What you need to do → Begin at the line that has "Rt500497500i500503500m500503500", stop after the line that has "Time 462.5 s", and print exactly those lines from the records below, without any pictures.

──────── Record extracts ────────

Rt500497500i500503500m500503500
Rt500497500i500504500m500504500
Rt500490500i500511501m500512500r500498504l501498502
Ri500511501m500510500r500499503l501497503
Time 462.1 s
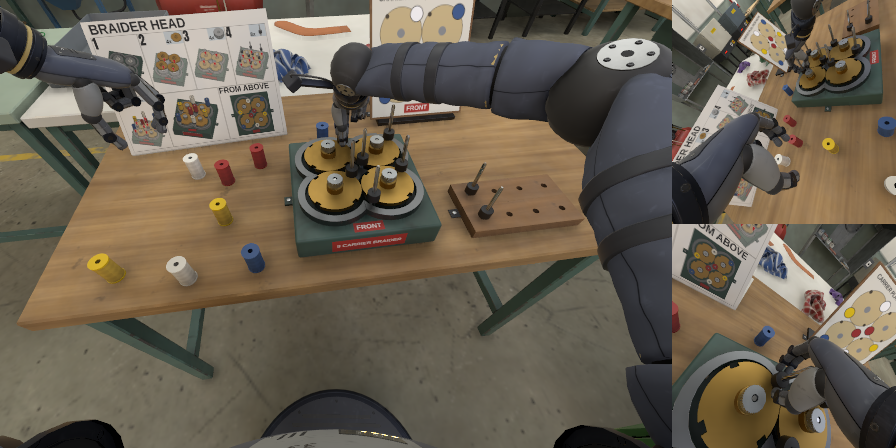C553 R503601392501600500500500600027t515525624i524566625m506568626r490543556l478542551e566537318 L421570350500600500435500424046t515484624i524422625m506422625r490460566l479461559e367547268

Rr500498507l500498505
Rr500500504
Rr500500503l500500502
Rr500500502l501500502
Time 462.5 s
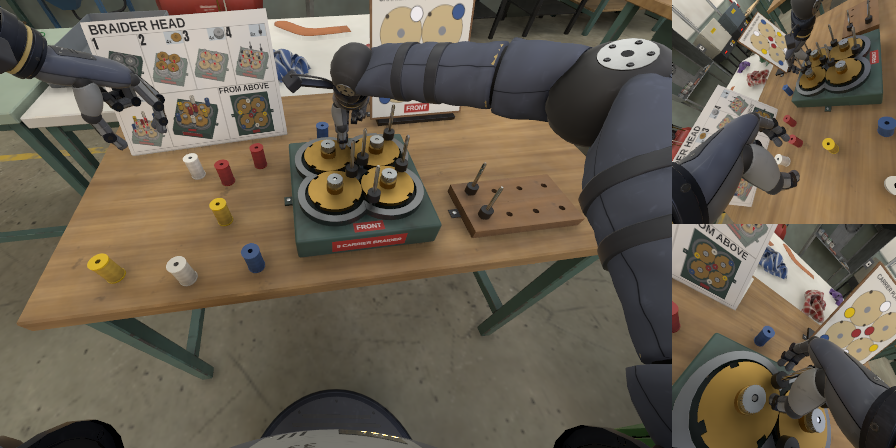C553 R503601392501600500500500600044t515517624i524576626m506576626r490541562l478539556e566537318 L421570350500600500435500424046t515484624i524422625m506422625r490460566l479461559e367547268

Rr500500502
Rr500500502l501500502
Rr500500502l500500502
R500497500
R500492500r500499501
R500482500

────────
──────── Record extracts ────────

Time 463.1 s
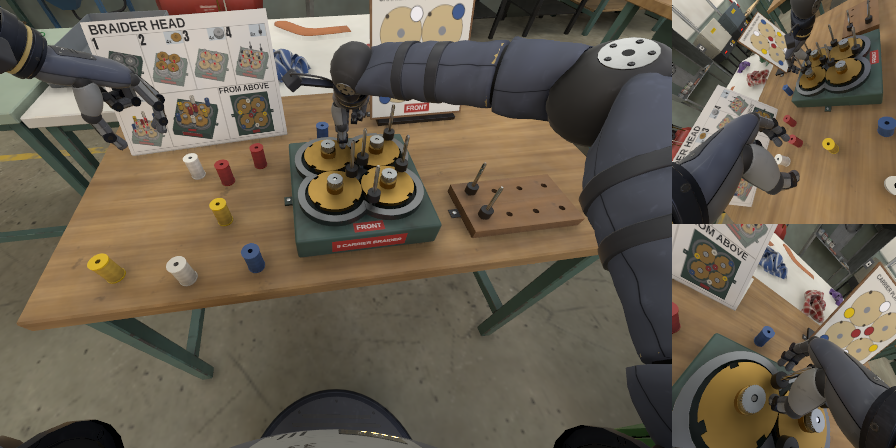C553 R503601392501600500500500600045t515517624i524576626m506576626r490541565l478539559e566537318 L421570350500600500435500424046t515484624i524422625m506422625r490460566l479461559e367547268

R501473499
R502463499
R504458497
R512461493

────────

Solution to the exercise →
Rt500497500i500503500m500503500
Rt500497500i500504500m500504500
Rt500490500i500511501m500512500r500498504l501498502
Ri500511501m500510500r500499503l501497503
Time 462.1 s
C553 R503601392501600500500500600027t515525624i524566625m506568626r490543556l478542551e566537318 L421570350500600500435500424046t515484624i524422625m506422625r490460566l479461559e367547268

Rr500498507l500498505
Rr500500504
Rr500500503l500500502
Rr500500502l501500502
Time 462.5 s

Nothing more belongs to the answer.